Our study showed that opioid-dependent subjects with HCV have poorer general intellectual ability and abstract reasoning than subjects without HCV and HC. Although the opioid-dependent groups with or without HCV both performed poorly in decision-making and visual working memory tasks, the magnitude of dysfunction was higher in subjects with HCV. Moreover, the impairment in verbal working memory was seen only in HCV-positive subjects. These findings suggest greater neurocognitive impairment in comorbid OD and HCV infected patients. The untreated cognitive impairment may adversely affect treatment adherence and outcome.13, 14
Future research should ascertain the reversal of such impairment after successful treatment with directly acting antivirals under India’s national program wherein all oral antiviral therapy (Sofosbuvir plus NS5A inhibitor) is made available free of charge to the patient at a local government hospital.
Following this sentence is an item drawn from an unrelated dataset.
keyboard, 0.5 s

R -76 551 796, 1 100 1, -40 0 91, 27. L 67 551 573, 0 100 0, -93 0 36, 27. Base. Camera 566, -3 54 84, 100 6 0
The linkage of opioid agonist treatment centers and HCV therapy will augment the improvement in neurocognitive impairment due to concurrent HCV infection and substance abuse, improving quality of life and health outcomes. 42 Future studies should also test the association between HCV parameters and cognitive functions in a larger sample and a longitudinal design to ascertain the potential causal association between HCV infection and neurocognitive dysfunctions in patients with OD. Studies should also investigate the effect of neurocognitive dysfunctions on functional and treatment outcomes among opioid-dependent patients with HCV.
Footnotes
Declaration of Conflicting Interests
The authors declared no potential conflicts of interest with respect to the research, authorship, and/or publication of this article.
Funding
The authors received no financial support for the research, authorship, and/or publication of this article.